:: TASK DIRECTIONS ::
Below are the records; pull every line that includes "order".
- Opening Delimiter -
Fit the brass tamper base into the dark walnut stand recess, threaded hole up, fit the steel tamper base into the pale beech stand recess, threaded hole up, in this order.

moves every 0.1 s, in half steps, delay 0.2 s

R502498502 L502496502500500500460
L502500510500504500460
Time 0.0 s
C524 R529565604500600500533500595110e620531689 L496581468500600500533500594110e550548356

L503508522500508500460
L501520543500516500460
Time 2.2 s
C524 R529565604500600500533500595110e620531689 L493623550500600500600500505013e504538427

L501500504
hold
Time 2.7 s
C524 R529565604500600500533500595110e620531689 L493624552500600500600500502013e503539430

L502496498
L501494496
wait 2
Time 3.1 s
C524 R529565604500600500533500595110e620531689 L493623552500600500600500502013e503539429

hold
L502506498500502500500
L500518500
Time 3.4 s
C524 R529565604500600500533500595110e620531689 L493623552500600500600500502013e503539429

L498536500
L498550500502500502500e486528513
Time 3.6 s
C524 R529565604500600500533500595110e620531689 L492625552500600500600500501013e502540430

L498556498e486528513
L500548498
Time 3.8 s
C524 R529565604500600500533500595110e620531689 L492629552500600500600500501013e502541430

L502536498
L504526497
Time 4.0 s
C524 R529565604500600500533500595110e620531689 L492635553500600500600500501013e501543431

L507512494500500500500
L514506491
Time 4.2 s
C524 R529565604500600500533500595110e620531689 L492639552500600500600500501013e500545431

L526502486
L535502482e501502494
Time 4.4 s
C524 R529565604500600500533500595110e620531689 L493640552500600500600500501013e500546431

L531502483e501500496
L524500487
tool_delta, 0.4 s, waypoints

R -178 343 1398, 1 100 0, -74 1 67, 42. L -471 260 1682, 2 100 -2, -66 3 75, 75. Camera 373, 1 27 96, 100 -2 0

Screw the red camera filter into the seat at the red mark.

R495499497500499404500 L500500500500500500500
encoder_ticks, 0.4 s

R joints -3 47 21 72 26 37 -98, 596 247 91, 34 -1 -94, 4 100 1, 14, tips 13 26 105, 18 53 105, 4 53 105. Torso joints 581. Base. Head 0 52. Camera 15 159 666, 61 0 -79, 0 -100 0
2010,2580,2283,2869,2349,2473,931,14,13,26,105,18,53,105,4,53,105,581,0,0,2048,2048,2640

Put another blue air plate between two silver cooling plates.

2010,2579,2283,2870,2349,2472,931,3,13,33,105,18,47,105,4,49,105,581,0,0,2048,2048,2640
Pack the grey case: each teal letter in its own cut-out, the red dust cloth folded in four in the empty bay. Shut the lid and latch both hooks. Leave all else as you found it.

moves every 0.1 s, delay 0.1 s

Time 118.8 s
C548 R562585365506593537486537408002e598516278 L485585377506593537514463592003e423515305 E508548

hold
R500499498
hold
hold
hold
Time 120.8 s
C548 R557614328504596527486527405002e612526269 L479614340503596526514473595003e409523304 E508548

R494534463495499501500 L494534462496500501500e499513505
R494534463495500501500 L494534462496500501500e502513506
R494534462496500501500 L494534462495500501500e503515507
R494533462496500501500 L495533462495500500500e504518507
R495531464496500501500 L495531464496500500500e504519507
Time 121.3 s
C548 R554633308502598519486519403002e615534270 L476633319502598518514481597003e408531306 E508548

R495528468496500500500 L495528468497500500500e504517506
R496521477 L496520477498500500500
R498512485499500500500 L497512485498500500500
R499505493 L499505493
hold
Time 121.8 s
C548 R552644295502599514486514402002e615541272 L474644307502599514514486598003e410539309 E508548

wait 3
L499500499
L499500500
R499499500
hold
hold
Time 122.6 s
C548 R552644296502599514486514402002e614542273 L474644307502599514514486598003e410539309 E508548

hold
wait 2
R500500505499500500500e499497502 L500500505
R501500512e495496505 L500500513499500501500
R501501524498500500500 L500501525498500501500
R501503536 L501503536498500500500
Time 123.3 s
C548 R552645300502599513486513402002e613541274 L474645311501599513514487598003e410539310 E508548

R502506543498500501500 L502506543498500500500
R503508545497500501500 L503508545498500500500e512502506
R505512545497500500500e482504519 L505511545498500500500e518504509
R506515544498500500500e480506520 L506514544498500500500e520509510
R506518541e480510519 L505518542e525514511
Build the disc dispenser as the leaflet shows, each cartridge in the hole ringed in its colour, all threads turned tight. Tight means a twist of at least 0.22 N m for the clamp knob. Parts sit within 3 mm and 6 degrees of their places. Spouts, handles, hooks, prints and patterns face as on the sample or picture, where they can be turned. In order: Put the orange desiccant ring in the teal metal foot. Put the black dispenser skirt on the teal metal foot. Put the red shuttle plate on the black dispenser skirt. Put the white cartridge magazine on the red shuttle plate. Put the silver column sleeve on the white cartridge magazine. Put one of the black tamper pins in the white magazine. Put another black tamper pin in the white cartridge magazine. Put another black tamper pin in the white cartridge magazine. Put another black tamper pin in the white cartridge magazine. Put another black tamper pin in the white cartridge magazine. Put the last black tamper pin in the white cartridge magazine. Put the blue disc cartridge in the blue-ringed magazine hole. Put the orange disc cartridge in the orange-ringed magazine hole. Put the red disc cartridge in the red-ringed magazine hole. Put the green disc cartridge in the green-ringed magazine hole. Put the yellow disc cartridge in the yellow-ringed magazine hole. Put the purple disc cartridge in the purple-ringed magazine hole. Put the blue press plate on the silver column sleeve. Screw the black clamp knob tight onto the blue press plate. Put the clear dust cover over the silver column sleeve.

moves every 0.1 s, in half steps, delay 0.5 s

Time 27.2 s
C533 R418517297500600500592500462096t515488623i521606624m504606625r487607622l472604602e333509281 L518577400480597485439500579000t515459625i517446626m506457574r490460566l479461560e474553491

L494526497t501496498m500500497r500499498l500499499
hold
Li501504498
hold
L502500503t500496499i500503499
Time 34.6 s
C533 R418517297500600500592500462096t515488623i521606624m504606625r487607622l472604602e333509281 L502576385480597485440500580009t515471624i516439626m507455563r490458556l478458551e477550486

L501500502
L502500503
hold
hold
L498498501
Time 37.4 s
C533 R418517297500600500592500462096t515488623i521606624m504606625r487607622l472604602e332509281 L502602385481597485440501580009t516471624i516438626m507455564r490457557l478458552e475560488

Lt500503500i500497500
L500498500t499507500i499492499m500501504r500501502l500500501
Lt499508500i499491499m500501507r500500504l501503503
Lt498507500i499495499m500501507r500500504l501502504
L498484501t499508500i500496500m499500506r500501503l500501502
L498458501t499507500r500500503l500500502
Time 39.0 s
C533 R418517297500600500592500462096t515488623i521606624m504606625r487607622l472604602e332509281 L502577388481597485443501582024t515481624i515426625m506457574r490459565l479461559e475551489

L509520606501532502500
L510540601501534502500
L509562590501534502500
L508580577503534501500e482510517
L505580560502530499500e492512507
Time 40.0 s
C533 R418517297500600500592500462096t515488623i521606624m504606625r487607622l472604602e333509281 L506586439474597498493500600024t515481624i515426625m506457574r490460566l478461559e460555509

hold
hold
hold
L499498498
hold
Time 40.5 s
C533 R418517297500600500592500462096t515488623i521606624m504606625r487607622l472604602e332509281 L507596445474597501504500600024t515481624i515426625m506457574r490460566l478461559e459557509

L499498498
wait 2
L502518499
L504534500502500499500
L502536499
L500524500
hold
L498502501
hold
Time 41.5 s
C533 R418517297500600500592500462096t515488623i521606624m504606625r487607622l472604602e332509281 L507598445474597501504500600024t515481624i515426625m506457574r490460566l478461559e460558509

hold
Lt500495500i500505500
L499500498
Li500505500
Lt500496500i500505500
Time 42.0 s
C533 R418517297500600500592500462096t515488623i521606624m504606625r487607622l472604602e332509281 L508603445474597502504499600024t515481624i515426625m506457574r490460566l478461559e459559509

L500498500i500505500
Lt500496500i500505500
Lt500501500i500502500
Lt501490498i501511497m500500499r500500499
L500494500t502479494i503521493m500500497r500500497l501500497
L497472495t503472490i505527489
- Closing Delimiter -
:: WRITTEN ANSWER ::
Fit the brass tamper base into the dark walnut stand recess, threaded hole up, fit the steel tamper base into the pale beech stand recess, threaded hole up, in this order.
Build the disc dispenser as the leaflet shows, each cartridge in the hole ringed in its colour, all threads turned tight. Tight means a twist of at least 0.22 N m for the clamp knob. Parts sit within 3 mm and 6 degrees of their places. Spouts, handles, hooks, prints and patterns face as on the sample or picture, where they can be turned. In order: Put the orange desiccant ring in the teal metal foot. Put the black dispenser skirt on the teal metal foot. Put the red shuttle plate on the black dispenser skirt. Put the white cartridge magazine on the red shuttle plate. Put the silver column sleeve on the white cartridge magazine. Put one of the black tamper pins in the white magazine. Put another black tamper pin in the white cartridge magazine. Put another black tamper pin in the white cartridge magazine. Put another black tamper pin in the white cartridge magazine. Put another black tamper pin in the white cartridge magazine. Put the last black tamper pin in the white cartridge magazine. Put the blue disc cartridge in the blue-ringed magazine hole. Put the orange disc cartridge in the orange-ringed magazine hole. Put the red disc cartridge in the red-ringed magazine hole. Put the green disc cartridge in the green-ringed magazine hole. Put the yellow disc cartridge in the yellow-ringed magazine hole. Put the purple disc cartridge in the purple-ringed magazine hole. Put the blue press plate on the silver column sleeve. Screw the black clamp knob tight onto the blue press plate. Put the clear dust cover over the silver column sleeve.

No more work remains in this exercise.